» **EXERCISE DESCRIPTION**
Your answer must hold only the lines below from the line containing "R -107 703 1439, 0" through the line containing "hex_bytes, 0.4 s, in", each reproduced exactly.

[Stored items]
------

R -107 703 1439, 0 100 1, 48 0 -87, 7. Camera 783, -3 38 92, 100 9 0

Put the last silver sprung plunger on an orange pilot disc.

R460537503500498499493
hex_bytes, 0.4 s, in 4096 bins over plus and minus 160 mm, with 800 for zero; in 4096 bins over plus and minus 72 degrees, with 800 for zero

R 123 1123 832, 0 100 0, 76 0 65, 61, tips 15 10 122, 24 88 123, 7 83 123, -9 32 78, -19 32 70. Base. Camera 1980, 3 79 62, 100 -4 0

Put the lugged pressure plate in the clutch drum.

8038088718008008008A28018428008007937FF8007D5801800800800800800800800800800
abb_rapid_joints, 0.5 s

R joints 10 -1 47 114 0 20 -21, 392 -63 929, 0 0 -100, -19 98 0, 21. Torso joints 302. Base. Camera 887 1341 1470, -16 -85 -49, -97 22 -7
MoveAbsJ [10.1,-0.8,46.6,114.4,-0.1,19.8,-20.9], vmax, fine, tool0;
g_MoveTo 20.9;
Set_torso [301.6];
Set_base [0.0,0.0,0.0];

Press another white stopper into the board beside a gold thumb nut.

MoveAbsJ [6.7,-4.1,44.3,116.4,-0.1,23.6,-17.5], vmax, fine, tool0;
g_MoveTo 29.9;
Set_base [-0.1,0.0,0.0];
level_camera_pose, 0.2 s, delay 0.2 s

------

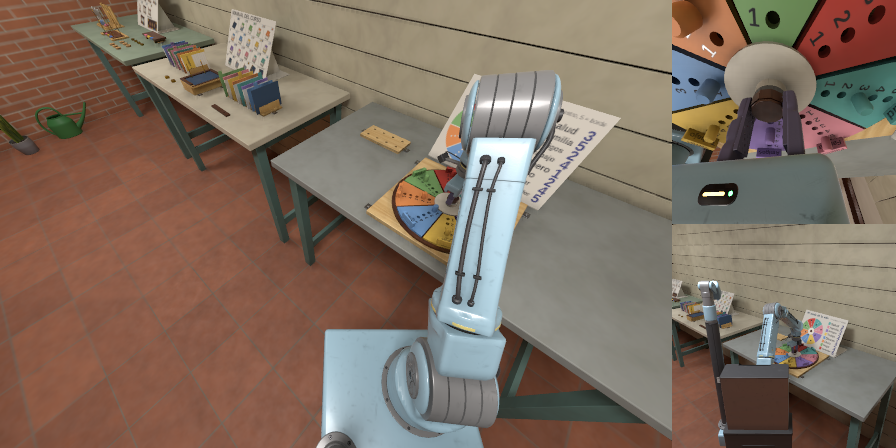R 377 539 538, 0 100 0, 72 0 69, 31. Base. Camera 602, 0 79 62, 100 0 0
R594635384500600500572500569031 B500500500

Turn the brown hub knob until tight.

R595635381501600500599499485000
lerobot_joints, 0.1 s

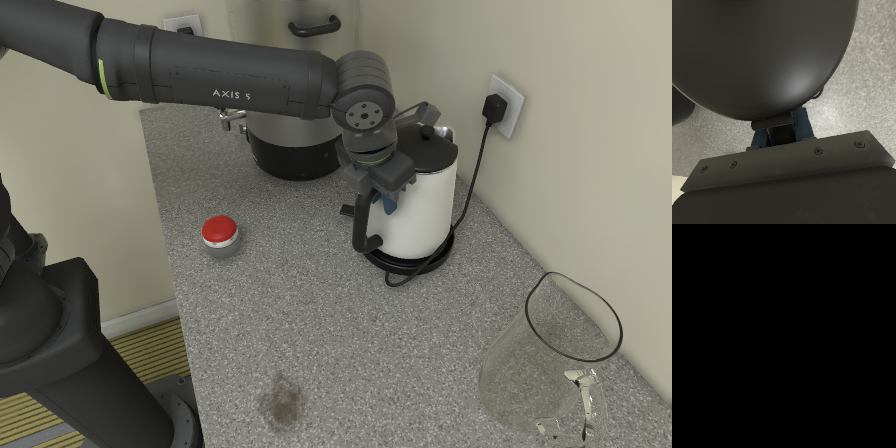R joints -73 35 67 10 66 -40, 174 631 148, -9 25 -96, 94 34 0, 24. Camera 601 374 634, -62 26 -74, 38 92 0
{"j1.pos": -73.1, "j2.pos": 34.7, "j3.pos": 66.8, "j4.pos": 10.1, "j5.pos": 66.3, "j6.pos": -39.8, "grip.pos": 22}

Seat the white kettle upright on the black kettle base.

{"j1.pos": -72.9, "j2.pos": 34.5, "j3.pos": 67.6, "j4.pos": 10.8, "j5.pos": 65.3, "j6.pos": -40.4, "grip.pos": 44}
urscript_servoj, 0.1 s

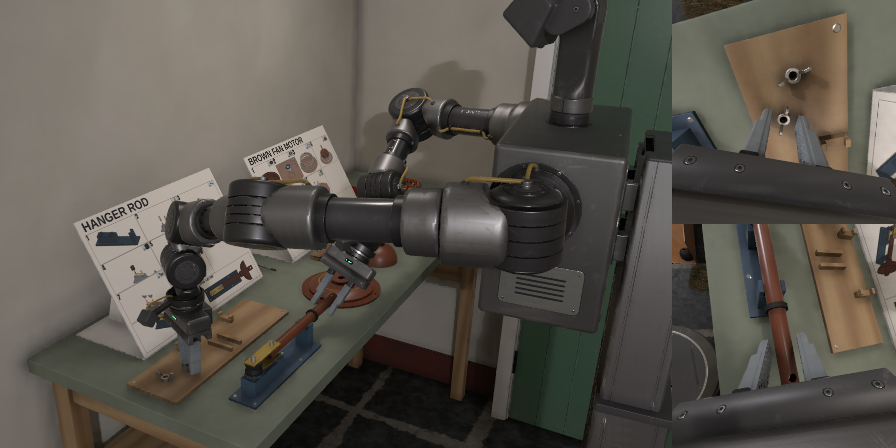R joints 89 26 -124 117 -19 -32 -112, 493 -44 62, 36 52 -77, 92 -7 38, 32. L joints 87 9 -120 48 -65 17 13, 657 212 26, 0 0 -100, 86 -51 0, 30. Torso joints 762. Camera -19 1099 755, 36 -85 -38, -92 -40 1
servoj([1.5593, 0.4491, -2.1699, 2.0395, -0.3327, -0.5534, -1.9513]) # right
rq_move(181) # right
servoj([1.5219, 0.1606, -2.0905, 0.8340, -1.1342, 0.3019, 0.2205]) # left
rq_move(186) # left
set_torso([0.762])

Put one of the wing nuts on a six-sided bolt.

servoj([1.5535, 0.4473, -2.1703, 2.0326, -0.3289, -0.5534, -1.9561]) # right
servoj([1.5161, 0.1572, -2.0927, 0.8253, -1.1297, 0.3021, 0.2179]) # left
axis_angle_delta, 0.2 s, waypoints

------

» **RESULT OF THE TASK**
R -107 703 1439, 0 100 1, 48 0 -87, 7. Camera 783, -3 38 92, 100 9 0

Put the last silver sprung plunger on an orange pilot disc.

R460537503500498499493
hex_bytes, 0.4 s, in 4096 bins over plus and minus 160 mm, with 800 for zero; in 4096 bins over plus and minus 72 degrees, with 800 for zero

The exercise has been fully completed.